Ficamos sabendo do festival Under The Doom logo que viemos para Portugal e, desde então, aguardávamos por este momento, pois teríamos a oportunidade de conferir ao vivo duas bandas que gostamos muito: Saturnus e Mourning Beloveth. O death/doom metal está entre os meus estilos favoritos, venho acompanhando a história deste subgênero do doom metal (e consequentemente do heavy metal) desde o início da década de 90, onde bandas como My Dying BrideParadise Lost e Anathema ajudaram a popularizar o estilo. Enfim, o último fim de semana de fevereiro de 2015 havia chegado e estávamos lá, eu e Grazi, para vivenciar momentos inesquecíveis em nossa longa caminhada ao vivo!
Under The Doom aconteceu no RCA Club, em Lisboa, e a primeira noite estava marcada para 27 de fevereiro, uma sexta-feira – chegamos lá bem cedo, pois queríamos pegar um bom lugar no mezanino para obter boas imagens. Entramos um pouco antes das 21h e às 21:05h começou a primeira banda, a Bosque, a atração portuguesa da noite, que logo chamou a nossa atenção pela ausência do baixo e pelos capuzes negros dos três integrantes. A banda, que completa 10 anos de estrada neste ano, fez uma boa apresentação com suas duas guitarras e bateria e seu som arrastado, o chamado funeral doom. Em seguida, um dos melhores shows do festival com os espanhóis do Autumnal, uma banda que vem crescendo exponencialmente no cenário internacional. Completando a noite, antes da atração principal, duas bandas alemãs: a Ophis, que fez um bom show, mas que eu esperava um pouco mais devido ao que conhecia da banda, e a Lantlôs, que surpreendeu trazendo uma atmosfera um tanto diferente para a noite, em músicas com arranjos muito criativos, com destaque para o batera Felix Wylezik.
A atração principal da noite eram os dinamarqueses do Saturnus, uma das bandas mais antigas do death/doom metal, na atividade desde 1991. Apesar da longa estrada, o Saturnus só possui quatro discos oficiais (os chamados full-lenght aqui na Europa), todos absolutamente maravilhosos. Eu sinceramente não sabia o que esperar deste show, apesar de ter os meus palpites – e o primeiro deles eu acertei – pois eles abriram com Litany of Rain, do Saturn in Ascencion, último trabalho dos caras, de 2012.
Saturnus no palco do RCA Club
A música de abertura já anunciava todo o clima do show, uma perfeita mistura de riffs pesados com lindas melodias, especialmente as executadas pelo ótimo guitarrista Rune Stiassnyum dos melhores do estilo, senão o melhor. Na sequência, veio I Love Thee, do Paradise Belongs to You, disco de estreia da banda, de 1996, mantendo o público hipnotizado pela atmosfera sonora da banda, era realmente uma viagem e tanto! O teclado de Mika Filborne também ajudava a manter todo o clima alucinógeno do show…
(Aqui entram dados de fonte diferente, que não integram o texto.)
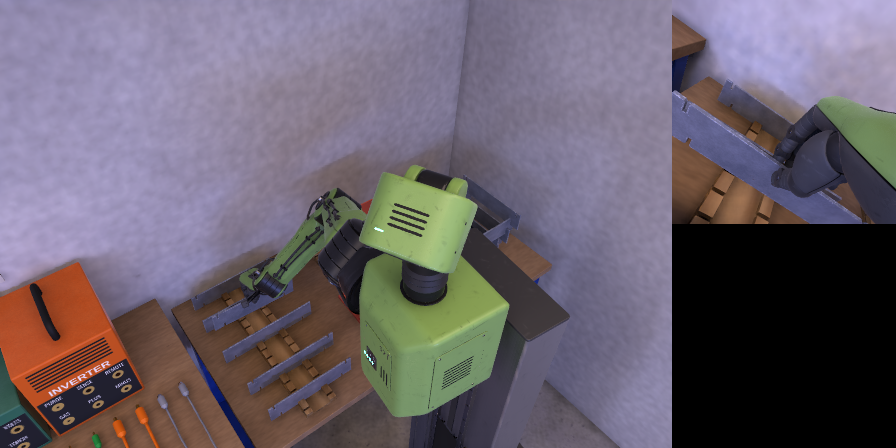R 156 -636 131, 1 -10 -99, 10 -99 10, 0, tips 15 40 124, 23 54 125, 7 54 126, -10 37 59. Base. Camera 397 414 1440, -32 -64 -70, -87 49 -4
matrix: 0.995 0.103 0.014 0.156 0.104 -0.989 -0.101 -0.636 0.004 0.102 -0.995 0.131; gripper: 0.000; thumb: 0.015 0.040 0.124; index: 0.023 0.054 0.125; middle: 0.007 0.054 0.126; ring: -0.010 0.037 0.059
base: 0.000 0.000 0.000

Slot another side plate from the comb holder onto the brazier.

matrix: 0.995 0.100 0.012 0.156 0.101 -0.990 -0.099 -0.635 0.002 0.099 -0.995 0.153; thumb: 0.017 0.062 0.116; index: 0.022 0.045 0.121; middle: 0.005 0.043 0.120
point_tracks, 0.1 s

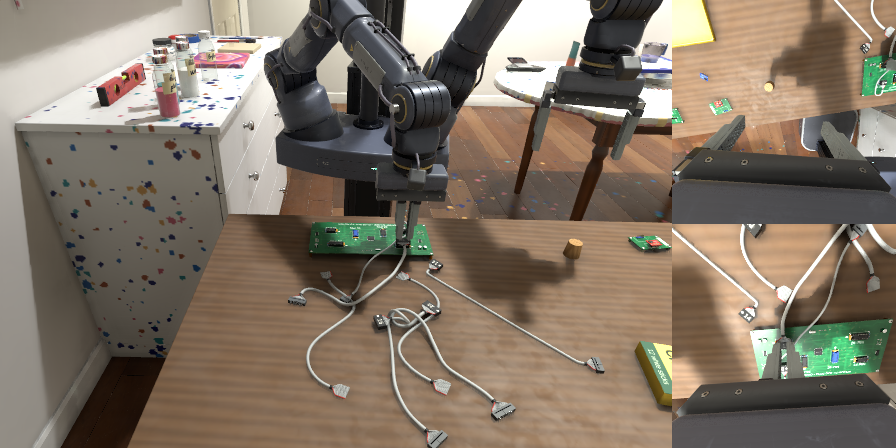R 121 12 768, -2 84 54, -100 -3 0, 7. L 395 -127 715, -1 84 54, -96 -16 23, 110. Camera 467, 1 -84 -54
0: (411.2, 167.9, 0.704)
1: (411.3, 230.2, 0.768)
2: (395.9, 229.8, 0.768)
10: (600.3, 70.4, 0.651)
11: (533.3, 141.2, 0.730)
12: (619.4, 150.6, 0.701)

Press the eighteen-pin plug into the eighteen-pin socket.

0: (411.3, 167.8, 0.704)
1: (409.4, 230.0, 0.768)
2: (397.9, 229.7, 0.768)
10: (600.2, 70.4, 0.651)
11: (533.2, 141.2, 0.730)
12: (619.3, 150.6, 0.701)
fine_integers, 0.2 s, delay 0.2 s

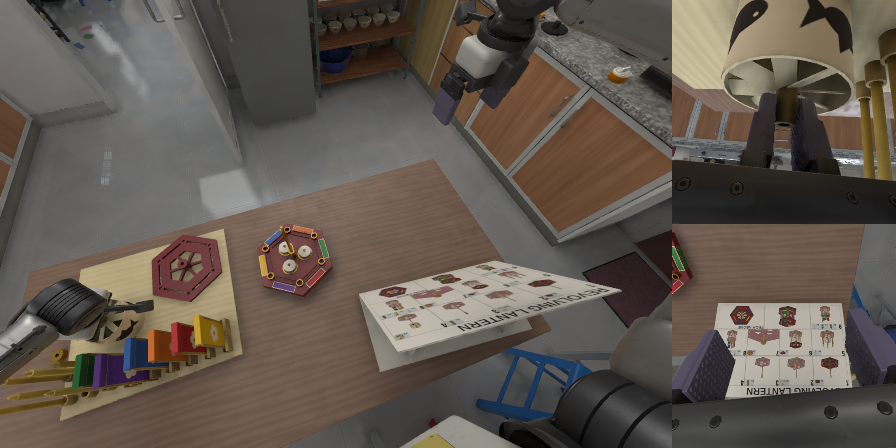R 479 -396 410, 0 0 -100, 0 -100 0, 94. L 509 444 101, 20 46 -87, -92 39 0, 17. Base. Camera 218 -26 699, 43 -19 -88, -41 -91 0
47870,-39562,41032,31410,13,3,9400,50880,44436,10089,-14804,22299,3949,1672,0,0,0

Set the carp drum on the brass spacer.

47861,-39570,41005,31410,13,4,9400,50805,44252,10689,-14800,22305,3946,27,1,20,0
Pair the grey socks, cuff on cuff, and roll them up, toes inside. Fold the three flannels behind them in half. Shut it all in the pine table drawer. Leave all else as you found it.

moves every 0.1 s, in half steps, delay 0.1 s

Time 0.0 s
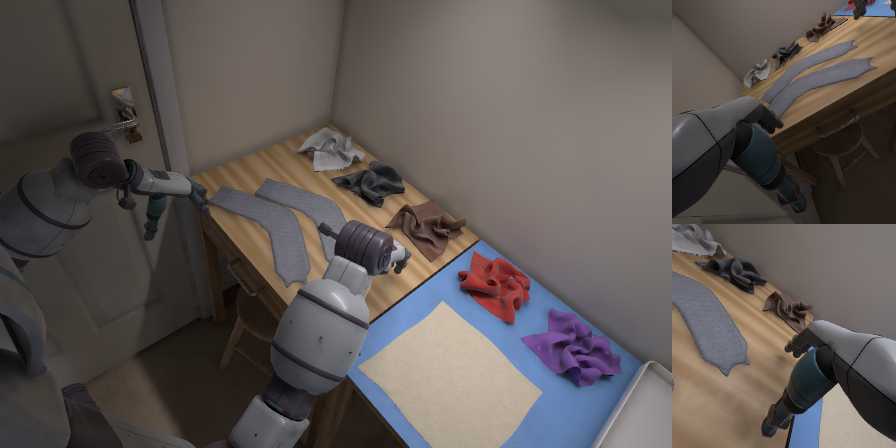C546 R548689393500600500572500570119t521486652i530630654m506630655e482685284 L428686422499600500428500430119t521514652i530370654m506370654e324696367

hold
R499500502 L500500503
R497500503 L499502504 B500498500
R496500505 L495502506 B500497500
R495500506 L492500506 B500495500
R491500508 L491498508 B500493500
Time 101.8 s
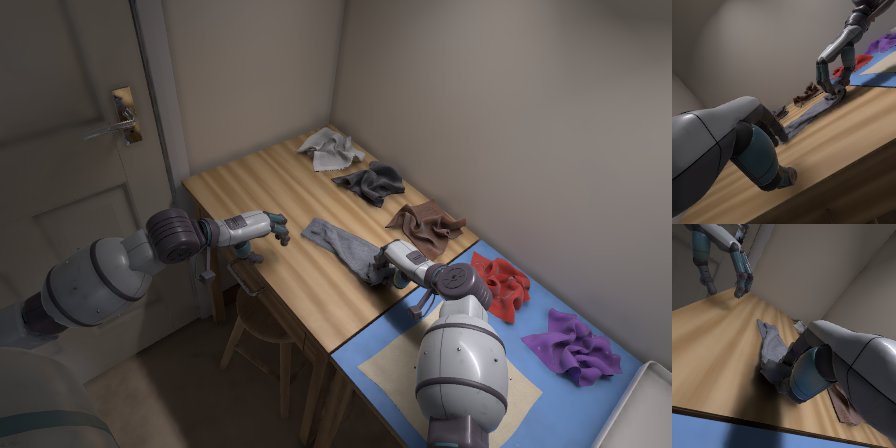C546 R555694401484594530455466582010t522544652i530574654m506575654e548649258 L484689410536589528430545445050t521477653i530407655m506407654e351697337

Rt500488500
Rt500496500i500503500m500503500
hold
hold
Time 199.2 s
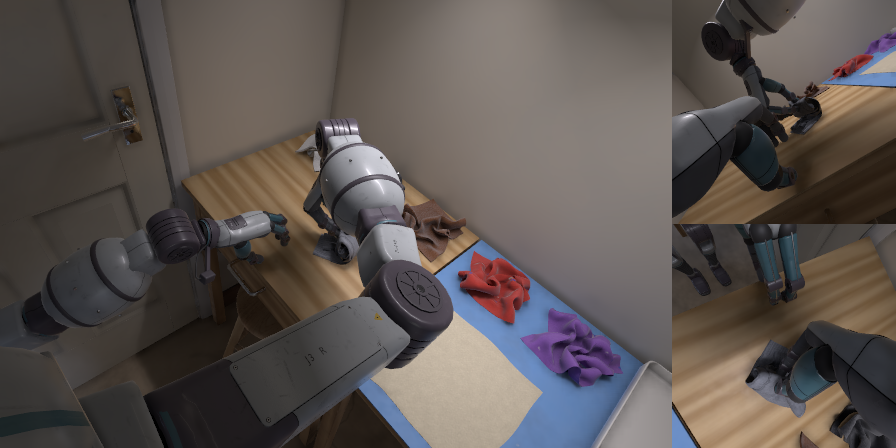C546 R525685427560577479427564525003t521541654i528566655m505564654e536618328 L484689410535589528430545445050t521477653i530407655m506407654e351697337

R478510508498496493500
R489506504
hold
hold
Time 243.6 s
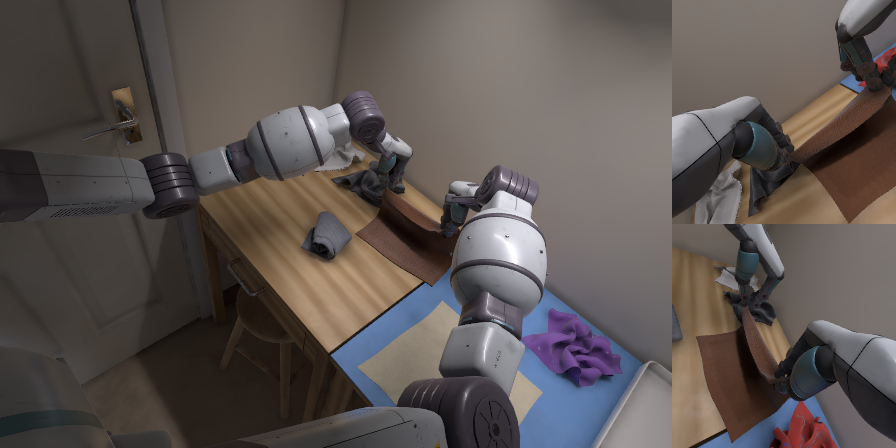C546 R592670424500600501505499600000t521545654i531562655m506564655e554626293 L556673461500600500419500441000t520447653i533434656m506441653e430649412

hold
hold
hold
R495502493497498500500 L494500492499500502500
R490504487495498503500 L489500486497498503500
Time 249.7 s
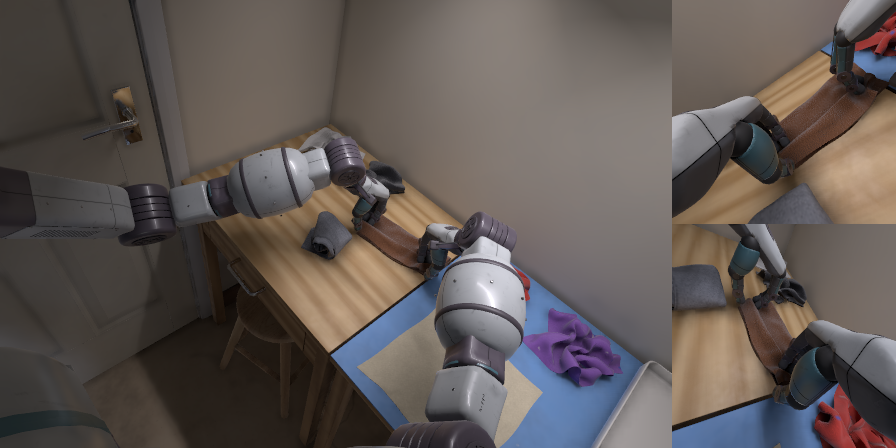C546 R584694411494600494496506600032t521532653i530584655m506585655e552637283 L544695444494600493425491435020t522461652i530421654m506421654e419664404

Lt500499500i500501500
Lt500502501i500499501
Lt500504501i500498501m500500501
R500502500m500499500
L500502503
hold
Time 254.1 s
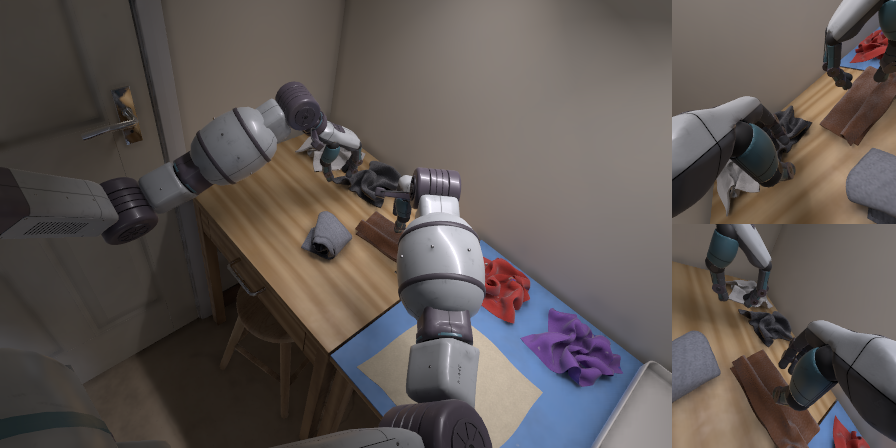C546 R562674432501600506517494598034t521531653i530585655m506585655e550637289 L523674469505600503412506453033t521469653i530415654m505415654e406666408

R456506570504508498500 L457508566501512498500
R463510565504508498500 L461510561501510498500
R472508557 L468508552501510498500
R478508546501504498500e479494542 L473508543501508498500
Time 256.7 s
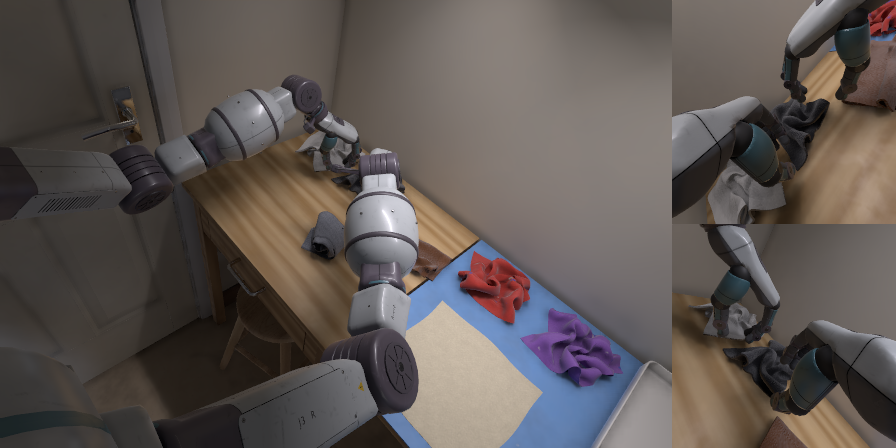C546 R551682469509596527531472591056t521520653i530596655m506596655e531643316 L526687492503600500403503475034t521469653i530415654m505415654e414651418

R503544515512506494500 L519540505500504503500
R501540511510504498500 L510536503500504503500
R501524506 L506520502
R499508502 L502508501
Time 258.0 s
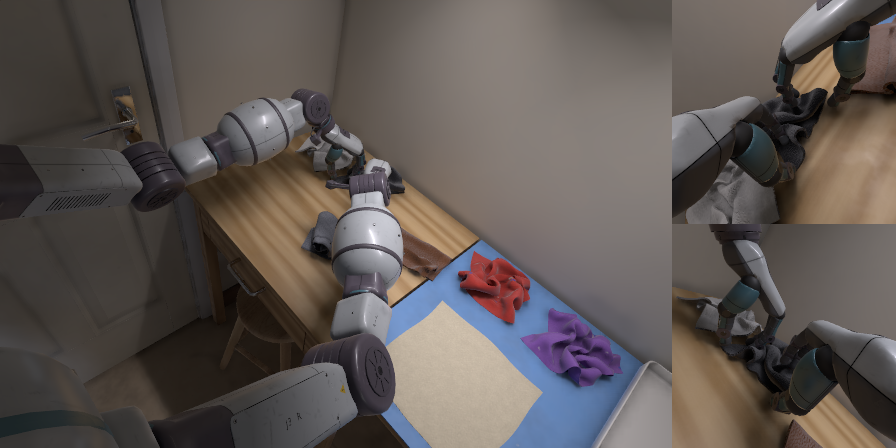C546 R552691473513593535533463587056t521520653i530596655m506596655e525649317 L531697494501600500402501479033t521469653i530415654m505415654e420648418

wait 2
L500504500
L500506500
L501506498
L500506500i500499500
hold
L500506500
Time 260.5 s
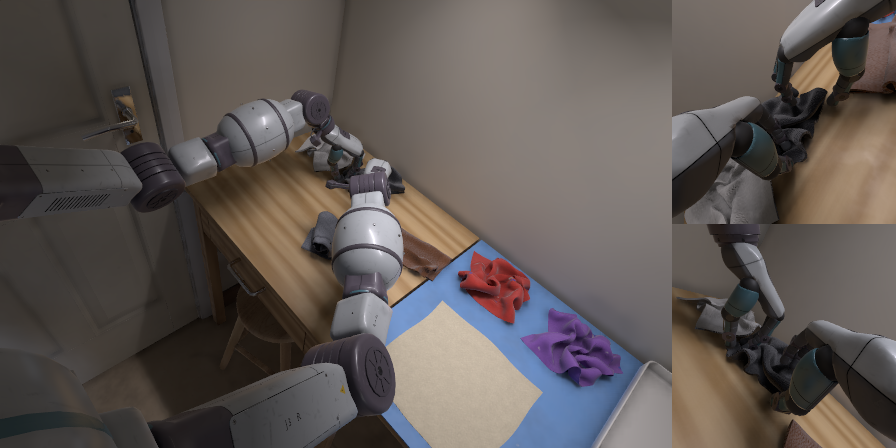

Com as duas primeiras, o Saturnus já tinha o público nas mãos, já estávamos completamente conquistados. O sempre simpático vocalista Thomas Jensen então anuncia a ótima Wind Torn, do último disco, uma música que está entre as minhas favoritas da banda, realmente um som muito especial. Foi mais uma hipnose coletiva, pena que deu um problema técnico no início da música, que foi resolvido por Rune, pois os técnicos de som da casa não estavam conseguindo resolver. Mas isso não foi problema, eles recomeçaram a música e nos mantiveram“entorpecidos” até o último acorde.
Thomas Jensen se divertindo
Em seguida, Thomas anuncia um clássico do SaturnusEmpty Handed, do Martyre, segundo disco da banda, uma das “mais rapidinhas” que eles fazem tão bem. Empty Handed agitou bastante o público, veio no momento certo (osetlist do show foi muito feliz, diga-se de passagem), foi aquela hora de bater cabeça de forma mais intensa, lá de cima era curioso ver as cabeças indo pra frente e pra trás no mesmo ritmo , em “uníssono”. Os integrantes da banda também agitavam muito no palco, com destaque para o baixista Brian Hansen e o guitarrista Gert Lund, que estavam posicionados no palco à direita do batera Henrik Glass. Tudo fluindo muito bem, toda a banda parecia estar se divertindo bastante.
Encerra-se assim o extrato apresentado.